Values given in "dBm", "dBW", "dBV", etc. are dimensioned values, given as decibels relative to some specific unit. 0 dBm = 1 milliwatt, 0 dBW = 1 watt, 0 dBV = 1 volt, etc.; and e.g. 20dBm = 100 mW.

Keeping this in mind, it should be clear how you can and can't mix these units. If you add dB and dB, the result is dB. If you add dB and a dimensioned value, the result has the same unit. If you subtract two dB values with the same unit, the result is plain dB.

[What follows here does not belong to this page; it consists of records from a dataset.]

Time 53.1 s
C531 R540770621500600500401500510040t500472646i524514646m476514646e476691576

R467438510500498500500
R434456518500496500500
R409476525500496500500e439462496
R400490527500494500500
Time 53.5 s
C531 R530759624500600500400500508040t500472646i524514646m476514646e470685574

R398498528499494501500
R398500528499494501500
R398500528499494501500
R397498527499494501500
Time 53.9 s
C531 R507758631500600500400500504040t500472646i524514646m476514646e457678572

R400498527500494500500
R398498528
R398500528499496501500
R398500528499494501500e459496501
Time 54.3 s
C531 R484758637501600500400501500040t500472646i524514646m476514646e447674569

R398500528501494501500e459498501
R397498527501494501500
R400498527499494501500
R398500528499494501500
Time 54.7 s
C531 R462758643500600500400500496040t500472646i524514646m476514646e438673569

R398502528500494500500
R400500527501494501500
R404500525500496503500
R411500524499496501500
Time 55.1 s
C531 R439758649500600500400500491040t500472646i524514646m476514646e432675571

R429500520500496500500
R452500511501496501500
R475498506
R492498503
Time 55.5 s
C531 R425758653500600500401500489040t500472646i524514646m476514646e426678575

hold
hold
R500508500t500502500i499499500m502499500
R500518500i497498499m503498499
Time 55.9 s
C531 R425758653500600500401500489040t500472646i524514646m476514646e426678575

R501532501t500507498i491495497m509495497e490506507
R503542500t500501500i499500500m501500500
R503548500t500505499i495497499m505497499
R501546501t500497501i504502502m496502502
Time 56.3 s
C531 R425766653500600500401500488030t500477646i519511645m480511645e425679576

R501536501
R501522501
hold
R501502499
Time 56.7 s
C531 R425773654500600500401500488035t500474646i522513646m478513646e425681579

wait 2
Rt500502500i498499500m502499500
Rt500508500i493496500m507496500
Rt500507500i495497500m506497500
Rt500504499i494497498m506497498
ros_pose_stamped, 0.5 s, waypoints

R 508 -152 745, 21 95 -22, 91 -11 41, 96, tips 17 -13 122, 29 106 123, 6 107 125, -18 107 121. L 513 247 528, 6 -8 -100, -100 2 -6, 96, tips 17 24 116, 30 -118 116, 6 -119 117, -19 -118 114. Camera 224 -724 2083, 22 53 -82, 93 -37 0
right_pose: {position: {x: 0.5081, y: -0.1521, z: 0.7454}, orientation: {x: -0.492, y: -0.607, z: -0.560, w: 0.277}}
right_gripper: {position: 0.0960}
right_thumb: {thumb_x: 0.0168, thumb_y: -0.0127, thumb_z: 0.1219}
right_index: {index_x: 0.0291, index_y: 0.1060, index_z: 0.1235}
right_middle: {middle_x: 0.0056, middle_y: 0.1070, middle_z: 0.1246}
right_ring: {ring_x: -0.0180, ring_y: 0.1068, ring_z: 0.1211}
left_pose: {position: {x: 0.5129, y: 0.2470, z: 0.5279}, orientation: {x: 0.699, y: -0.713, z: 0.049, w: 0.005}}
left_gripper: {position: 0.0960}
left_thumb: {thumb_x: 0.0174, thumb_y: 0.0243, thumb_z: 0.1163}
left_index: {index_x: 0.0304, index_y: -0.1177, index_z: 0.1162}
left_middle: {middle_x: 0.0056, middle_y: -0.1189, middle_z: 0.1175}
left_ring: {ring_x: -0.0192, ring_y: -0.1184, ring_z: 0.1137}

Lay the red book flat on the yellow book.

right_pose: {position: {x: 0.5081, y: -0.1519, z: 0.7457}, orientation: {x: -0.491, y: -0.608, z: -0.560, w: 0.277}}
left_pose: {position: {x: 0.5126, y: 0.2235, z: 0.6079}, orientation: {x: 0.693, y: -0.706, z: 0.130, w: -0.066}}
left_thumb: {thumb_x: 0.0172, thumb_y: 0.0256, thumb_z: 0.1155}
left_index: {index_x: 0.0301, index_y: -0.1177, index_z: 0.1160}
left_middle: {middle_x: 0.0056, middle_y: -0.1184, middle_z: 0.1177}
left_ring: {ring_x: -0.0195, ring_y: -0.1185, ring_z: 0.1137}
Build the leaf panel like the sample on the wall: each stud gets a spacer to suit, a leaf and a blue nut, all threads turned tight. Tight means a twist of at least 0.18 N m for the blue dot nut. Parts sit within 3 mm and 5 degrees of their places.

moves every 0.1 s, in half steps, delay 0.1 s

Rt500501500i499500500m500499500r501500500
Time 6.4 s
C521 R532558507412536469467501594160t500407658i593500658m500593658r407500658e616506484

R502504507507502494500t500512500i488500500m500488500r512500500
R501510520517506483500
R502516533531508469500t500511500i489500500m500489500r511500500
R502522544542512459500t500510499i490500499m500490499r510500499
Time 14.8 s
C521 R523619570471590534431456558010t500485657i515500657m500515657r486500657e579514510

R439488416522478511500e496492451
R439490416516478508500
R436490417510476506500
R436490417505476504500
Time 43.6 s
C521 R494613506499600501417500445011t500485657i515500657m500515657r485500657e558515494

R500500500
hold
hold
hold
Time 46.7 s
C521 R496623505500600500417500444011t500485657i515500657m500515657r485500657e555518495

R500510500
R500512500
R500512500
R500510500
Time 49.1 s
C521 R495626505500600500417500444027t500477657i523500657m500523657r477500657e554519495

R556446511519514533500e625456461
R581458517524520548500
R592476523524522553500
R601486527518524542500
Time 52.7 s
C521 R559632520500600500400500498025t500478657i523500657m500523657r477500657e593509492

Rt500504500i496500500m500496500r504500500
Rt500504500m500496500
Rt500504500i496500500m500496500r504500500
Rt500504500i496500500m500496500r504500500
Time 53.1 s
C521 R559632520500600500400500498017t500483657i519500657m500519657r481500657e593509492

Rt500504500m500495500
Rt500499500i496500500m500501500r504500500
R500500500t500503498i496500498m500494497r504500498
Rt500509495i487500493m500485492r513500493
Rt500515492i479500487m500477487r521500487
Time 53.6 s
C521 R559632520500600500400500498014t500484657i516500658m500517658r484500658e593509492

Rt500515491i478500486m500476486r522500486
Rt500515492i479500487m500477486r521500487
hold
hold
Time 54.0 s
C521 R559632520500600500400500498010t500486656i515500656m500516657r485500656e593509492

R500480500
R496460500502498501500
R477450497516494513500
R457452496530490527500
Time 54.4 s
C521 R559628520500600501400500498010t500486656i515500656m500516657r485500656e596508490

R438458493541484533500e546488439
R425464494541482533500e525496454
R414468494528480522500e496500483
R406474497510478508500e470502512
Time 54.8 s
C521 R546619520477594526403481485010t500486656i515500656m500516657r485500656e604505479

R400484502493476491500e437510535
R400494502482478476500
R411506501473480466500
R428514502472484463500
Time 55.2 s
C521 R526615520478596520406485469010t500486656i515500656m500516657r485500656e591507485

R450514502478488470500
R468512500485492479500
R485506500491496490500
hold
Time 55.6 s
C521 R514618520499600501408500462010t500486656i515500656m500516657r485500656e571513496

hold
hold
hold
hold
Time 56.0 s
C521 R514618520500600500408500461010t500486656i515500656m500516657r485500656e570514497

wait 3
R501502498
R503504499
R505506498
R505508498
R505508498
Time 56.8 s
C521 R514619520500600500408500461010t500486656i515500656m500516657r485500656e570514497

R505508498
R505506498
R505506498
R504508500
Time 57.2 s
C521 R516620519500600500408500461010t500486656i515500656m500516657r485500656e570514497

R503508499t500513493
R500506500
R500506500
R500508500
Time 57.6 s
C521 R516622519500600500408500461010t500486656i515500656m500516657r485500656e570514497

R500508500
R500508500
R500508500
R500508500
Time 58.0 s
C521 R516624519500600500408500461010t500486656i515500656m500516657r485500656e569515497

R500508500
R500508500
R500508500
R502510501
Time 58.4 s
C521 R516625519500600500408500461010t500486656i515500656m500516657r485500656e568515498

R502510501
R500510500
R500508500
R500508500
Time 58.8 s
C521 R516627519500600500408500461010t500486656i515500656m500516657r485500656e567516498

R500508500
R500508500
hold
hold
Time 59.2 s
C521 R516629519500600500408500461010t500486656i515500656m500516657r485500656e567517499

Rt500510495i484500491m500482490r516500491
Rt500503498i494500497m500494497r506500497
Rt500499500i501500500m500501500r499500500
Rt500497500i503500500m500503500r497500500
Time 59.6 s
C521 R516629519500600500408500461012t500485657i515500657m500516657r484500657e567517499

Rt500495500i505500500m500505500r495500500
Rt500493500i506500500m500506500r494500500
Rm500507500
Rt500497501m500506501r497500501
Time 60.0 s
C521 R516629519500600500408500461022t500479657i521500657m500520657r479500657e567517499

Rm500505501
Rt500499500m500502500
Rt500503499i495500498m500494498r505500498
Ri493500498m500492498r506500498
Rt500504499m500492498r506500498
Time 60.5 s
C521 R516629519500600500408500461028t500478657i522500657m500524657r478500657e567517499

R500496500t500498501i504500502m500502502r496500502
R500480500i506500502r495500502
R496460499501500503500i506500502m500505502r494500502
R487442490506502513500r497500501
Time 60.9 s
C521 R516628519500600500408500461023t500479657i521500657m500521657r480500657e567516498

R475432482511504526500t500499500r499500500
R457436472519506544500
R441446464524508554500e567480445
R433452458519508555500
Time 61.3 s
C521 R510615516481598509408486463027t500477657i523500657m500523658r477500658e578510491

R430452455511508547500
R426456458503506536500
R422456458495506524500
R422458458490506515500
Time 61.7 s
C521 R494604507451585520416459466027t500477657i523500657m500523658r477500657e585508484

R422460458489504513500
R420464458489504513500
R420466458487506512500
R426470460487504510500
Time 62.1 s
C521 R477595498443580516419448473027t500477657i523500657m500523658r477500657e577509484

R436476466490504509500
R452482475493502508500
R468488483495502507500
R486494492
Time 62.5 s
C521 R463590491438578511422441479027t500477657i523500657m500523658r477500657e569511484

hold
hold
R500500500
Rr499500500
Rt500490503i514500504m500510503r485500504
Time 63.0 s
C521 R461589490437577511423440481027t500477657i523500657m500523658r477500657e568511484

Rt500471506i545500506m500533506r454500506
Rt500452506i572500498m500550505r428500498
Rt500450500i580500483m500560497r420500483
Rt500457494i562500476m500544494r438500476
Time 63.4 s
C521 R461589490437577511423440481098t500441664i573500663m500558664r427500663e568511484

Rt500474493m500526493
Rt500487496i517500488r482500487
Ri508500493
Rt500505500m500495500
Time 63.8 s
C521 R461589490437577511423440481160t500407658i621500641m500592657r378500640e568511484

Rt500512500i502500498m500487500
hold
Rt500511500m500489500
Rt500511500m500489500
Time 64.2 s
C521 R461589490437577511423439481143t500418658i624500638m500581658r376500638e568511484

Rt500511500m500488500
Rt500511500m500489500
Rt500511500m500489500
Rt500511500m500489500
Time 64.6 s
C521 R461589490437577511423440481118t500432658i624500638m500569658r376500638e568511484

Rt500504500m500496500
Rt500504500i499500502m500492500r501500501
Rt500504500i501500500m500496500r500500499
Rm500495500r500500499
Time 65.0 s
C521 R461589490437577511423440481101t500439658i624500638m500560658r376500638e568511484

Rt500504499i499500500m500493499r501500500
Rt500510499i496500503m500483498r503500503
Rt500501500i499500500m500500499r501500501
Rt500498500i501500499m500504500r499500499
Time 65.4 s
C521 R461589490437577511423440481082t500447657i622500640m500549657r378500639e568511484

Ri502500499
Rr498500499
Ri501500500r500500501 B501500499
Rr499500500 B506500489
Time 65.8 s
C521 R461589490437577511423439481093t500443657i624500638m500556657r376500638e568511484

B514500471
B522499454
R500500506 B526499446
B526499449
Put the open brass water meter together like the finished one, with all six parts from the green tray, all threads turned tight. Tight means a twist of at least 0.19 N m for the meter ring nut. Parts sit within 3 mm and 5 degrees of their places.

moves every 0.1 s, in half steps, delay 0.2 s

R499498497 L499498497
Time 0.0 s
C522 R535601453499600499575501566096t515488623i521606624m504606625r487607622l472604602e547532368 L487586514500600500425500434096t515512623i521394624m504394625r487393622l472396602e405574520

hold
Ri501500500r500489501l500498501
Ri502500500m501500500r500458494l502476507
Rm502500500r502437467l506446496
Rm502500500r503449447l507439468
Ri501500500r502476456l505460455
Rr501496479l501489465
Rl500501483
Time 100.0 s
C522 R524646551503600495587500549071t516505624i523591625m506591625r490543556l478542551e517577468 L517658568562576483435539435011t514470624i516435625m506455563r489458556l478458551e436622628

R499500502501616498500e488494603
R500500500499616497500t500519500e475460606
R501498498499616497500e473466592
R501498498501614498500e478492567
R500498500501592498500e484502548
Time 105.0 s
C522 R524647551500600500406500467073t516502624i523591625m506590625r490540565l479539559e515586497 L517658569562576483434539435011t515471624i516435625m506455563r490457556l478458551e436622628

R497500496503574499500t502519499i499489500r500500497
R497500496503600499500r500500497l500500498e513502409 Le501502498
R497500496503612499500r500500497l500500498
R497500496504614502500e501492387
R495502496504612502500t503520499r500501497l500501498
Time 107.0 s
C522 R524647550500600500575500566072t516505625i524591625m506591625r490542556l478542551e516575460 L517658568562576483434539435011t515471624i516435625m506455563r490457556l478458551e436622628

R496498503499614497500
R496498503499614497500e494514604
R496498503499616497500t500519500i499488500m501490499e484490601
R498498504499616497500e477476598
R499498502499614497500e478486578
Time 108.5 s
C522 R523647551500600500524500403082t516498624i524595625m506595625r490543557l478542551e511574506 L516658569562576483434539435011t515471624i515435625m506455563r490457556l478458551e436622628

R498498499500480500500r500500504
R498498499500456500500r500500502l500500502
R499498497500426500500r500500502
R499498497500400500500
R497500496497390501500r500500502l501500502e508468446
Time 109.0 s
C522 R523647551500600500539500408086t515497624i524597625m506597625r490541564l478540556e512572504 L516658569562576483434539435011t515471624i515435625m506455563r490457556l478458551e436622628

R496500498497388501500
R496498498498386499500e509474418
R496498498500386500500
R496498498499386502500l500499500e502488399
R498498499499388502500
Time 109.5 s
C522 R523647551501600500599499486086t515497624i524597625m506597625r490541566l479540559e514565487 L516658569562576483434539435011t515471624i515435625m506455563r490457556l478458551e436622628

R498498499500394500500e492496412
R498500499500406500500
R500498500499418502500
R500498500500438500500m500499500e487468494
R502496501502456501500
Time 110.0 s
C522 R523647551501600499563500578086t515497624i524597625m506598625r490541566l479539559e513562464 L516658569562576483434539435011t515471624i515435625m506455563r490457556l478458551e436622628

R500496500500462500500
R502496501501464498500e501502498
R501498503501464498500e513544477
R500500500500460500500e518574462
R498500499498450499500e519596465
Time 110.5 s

"13dBm + 3dB = 16dBm" is okay; this is the same statement as "20mW * 2 = 40mW".

"16dBm - 10dBm = 6dB" is okay; this is the same statement as "40mW / 10mW = 4".

"10dBm + 3dBm = ???" isn't okay; this is equivalent to "10mW * 2mW = ???" (okay, it's 20 mW^2, but what's the physical significance of a square milliwatt?)

And since "dBi" is dimensionless, you can use it the same as you would "dB", but remember that adding a dBi figure is "taking into account antenna gain" (e.g. 50dBm input power + 15dBi gain = 65dBm EIRP) and subtracting a dBi figure is the inverse operation.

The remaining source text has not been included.